Creation of HuProt™ Library. The HuProt™ library clones are derived from four sources – the Ultimate Human ORF Collection (Invitrogen, CA); the NIH ORFeome effort (synthesized by GeneCopoeia, Inc.; Rual JF et al, 2004); and entry clones from the laboratories of Heng Zhu and Seth Blackshaw (The Johns Hopkins University). Using the Gateway recombinant cloning system (Invitrogen, CA), human ORFs were shuttled from the entry clones to a yeast high-copy expression vector (pEGH-A) that produces GST-His6 fusion proteins under the control of the galactose-inducible GAL1 promoter. Plasmids were rescued into E. coli and verified by restriction endonuclease digestion. Plasmids with inserts of correct size were transformed into yeast for protein purification (Hu S et al, 2009; Jeong J et al, 2012)
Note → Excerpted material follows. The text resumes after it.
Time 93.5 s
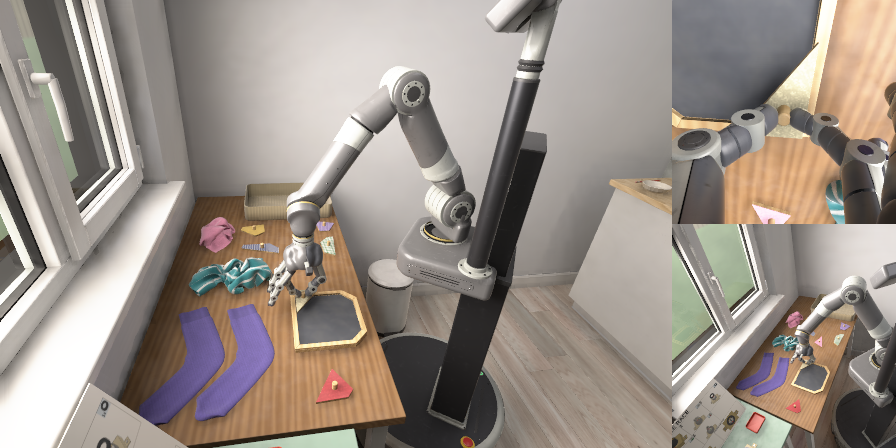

Validating and Curating Clones used in HuProt™. To check and confirm the identity of each human ORF in the HuProt™ libary, bidirectional Sanger sequencing was conducted on both the entry clones and the yeast expression vectors that were derived from them (Venkataraman A et al, 2018). Blast+ was used to align the ORF sequence to multiple public databases (UniProt, CCDS, RefSeq, and Ensembl) to generate an integrated alignment score for each clone. If a clone covered the entire sequence of a known protein, the clone is considered full length (F), whereas partial matches were regarded as indicative of truncated (TRUNC) clones. Because the source clones included ORFs containing untranslated regions, unannotated splice variants, and single-nucleotide polymorphisms, the clones were categorized into groups ranging from perfect matches to the known protein-coding transcriptome, to as-yet potential protein-coding ORFs that are not yet reviewed. A detailed breakdown of this classification, along with the threshold parameters, can be accessed at https://collection.cdi-lab.com/public.
Protein Purification from the HuProt™ Library. Proteins were purified from yeast transformed with expression vectors encoding the human ORFs. Human proteins were purified as GST-His6 fusion proteins from yeast using a previously described high-throughput purification protocol (Hu S et al, 2009; Zhu et al., 2001). Using a 96-well format, the samples are purified from yeast extracts using glutathione-agarose beads. 0.1% Triton is included in the lysis buffer and washers to ensure that the purified proteins are free of lipids.
Protein Microarray Production & Testing. The purified human proteins were arrayed in a 384-well format and printed on PATH slides (GraceBio, USA), using an Arrayjet UltraMarathon printer (Arrayjet, UK) to create a block format (should we discuss the format?). Arrays that show >95% of the spots with a foreground/background signal (F/B) ratio of at least 1.5 in an anti-GST assay are classified usable. A number of controls that are reactive with secondary detection reagents are included on HuProt™. Controls include titrated GST protein, histones, mouse and rabbit anti-biotin, mouse IgM, and biotin-tagged control for streptavidin detection. Each block also contains a row of control spots, including Alex Fluor 555/647 as landmarks.
Tests show that HuProt™ arrays contain a majority of the annotated, full-length proteome in native conformation. Tests on HuProt™ show that the proteins are folded in native conformation and retain function (Hu S. poster; Venkataraman A., et al., 2018). When both native and denatured HuProt™ arrays were probed with monoclonal antibodies that selectively recognize either linear or folded epitopes of their cognate antigen, the antibodies were found to recognize the appropriate antigen form (Venkataraman A., et al., 2018). Further tests (RNA binding) showed that proteins on HuProt™ do retain function (Venkataraman A., et al., 2018).